While the present invention has been described and illustrated by reference to particular embodiments, those of ordinary skill in the art will appreciate that the invention lends itself to variations not necessarily illustrated herein. For this reason, then, reference should be made solely to the appended claims for purposes of determining the true scope of the present invention.

Claims (6)

What is claimed is:
1. A process for hydrotreating a first aromatics- and sulfur-containing hydrocarbon feed boiling in the diesel fuel range using a fresh supported CoMo catalyst, the process comprising:
treating a fresh, sulfided CoMo hydrotreating catalyst having a support of amorphous alumina, silica or alumina-silica, under first hydrotreating conditions including a temperature of about 300° C. to about 350° C., a pressure of about 1.5 MPaq to about 3.5 MPaq, and an LHSV of about 0.3 hr−1 to about 1.0 hr−1 with a second hydrocarbon feed having a lower aromatics content than said first feed, the second hydrocarbon feed having an aromatics content of less than 20 wt % to reduce the activity of the catalyst by at least 5% and, following the treatment with the second hydrocarbon feed,
hydrotreating the first feed using the treated catalyst under hydrotreating conditions including a temperature of about 300° C. to about 380° C., a pressure of about 1.5 MPag to about 3.5 MPaq, and an LHSV of about 0.2 hr−1 to about 0.8 hrto reduce the sulfur content of said first feed to 15 wppm or less.

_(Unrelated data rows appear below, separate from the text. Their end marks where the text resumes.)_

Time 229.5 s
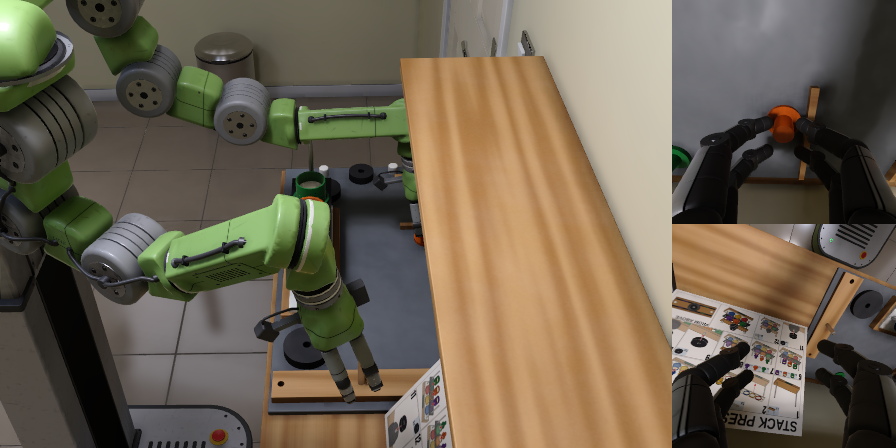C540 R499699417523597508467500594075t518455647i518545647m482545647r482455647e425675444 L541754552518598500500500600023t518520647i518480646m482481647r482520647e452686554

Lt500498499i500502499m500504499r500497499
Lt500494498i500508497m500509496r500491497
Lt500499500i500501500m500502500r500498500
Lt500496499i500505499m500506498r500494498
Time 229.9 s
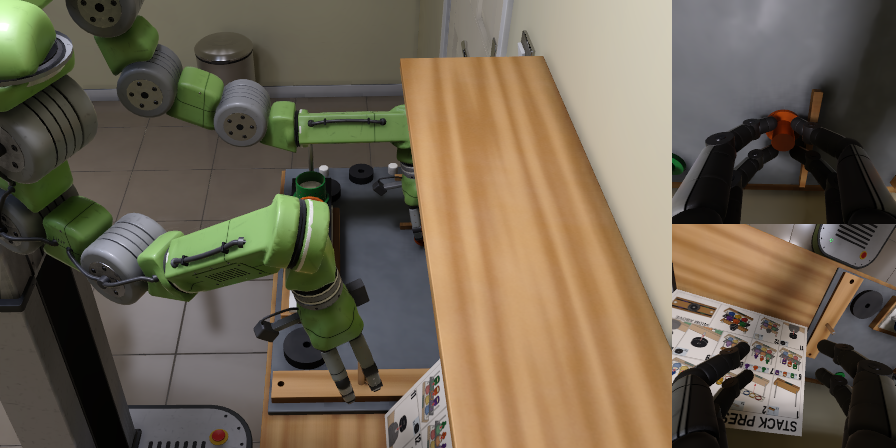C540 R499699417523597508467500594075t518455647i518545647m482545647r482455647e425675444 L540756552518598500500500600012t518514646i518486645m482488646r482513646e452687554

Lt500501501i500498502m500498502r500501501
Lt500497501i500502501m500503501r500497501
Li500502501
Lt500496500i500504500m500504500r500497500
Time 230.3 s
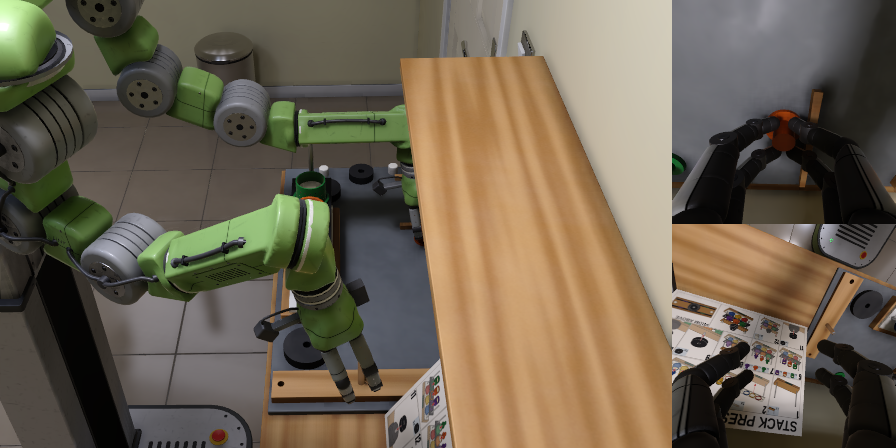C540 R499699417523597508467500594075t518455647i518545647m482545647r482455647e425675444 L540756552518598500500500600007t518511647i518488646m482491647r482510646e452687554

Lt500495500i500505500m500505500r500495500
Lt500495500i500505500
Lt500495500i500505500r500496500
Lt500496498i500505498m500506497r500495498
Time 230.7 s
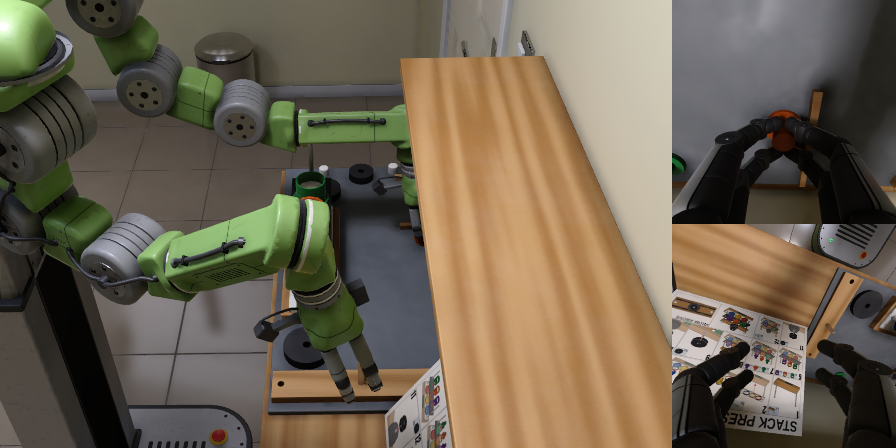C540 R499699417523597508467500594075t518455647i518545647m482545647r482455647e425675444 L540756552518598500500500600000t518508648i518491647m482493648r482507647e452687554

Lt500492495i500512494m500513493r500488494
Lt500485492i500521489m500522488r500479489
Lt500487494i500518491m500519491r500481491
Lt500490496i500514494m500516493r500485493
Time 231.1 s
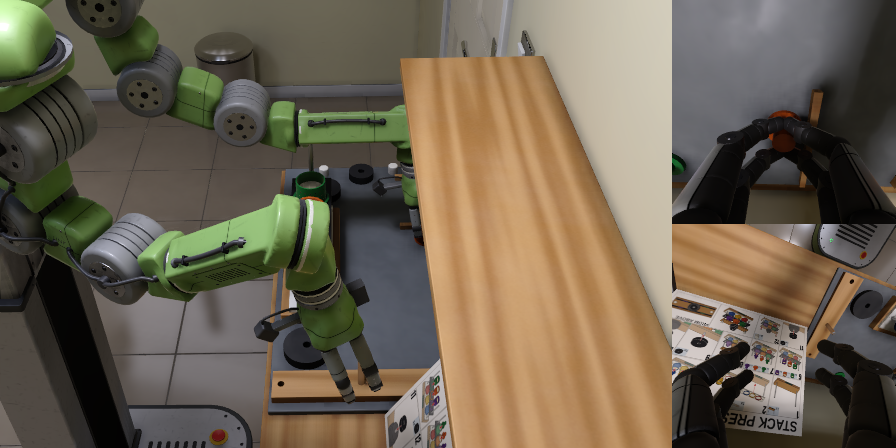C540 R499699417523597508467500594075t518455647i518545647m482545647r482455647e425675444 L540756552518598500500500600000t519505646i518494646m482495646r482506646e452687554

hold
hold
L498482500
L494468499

2. The process of claim 1, wherein said treating with the second hydrocarbon feed is conducted from 3 days to 10 days.
3. The process of claim 1, wherein said first and second hydrotreating conditions are substantially the same.
4. The process of claim 1, wherein the first feed has an aromatics content of at least 20 wt %.
5. The process of claim 1, wherein the second feed is produced by adding aliphatic hydrocarbons to the first feed.
6. The process of claim 5, further comprising adding said aliphatic Hydrocarbons to the first feed so as to reduce an aromatics content thereof by at least 50%.